RBOB and ULSD are posting moderate gains this morning, but ULSD is the weakest member of the complex for a change. This follows a heavy loss Thursday. RBOB has rebounded from a 7-month low to post a moderate gain. The EIA report showed the US refinery operating rate at 90.9%, down from 92.7% the previous week, 81.9% a year ago, and a 5-year average of 84.8%. Implied gasoline demand came in at 8.727 million barrels per day last week, up from 8.591 million the previous week. However, this also meant that in 9 of 15 weeks this summer, demand was below 9 mbd. Average demand for the past four weeks is down 7.9% from last year. Gasoline stocks rose 333,000 barrels last week, but they were 5.191 million barrels below a year ago and 12.189 million below the five-year average.

NATURAL GAS

Natural gas prices have had a rough start to the month, but they may have finally found their footing. October natural gas held within a tight range on Thursday and closed with a moderate gain, and it was higher again overnight.

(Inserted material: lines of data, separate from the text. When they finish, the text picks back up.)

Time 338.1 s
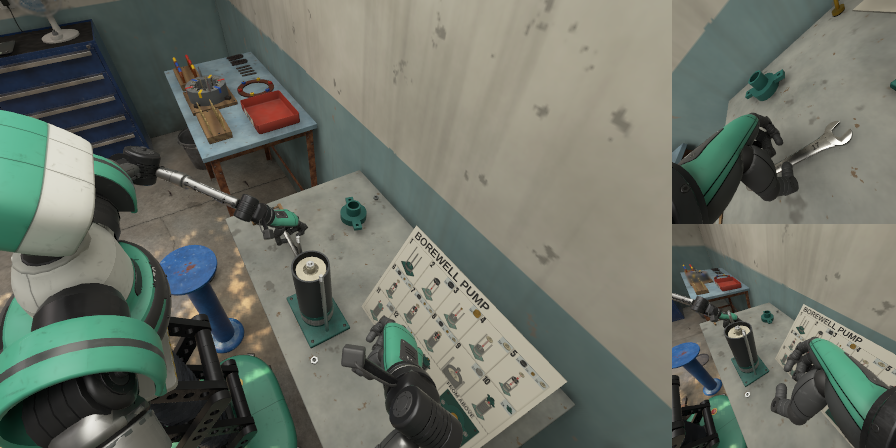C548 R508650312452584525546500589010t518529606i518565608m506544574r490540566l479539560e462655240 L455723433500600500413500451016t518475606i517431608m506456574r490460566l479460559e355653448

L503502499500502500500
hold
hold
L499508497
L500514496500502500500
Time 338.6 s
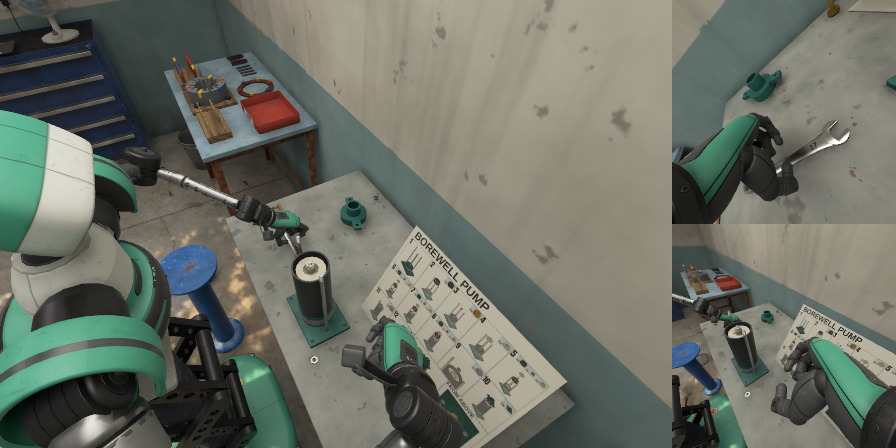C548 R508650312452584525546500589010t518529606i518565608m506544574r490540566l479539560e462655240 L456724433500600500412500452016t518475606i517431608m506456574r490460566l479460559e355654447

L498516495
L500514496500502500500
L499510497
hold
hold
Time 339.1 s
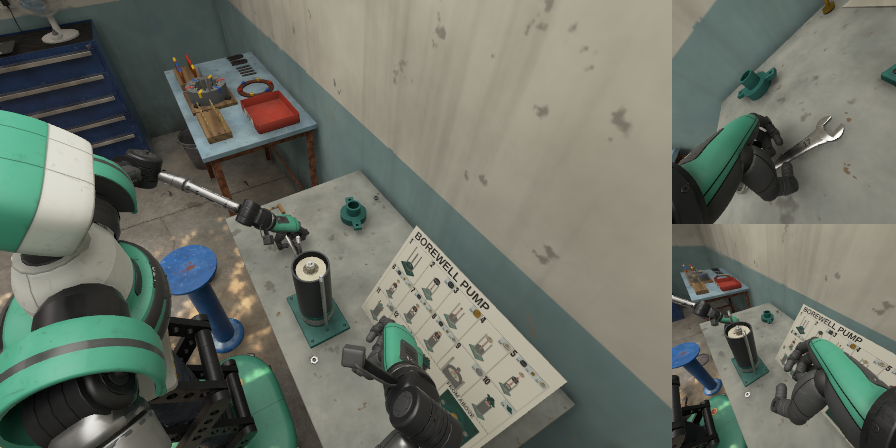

European gas prices are well below their August highs, but Russia’s threats to cut off exports continue to lend support to the market. The weekly EIA storage report showed a net injection of 54 bcf into US storage last week, which was in line with expectations. This left total storage at 2,694 bcf, 11.5% below the 5-year average. Over the last four weeks, storage has increased 193 bcf. Power plant demand is expected to fall off the next couple of weeks, and US production is expected to climb above 99 bcf per day to a new record high.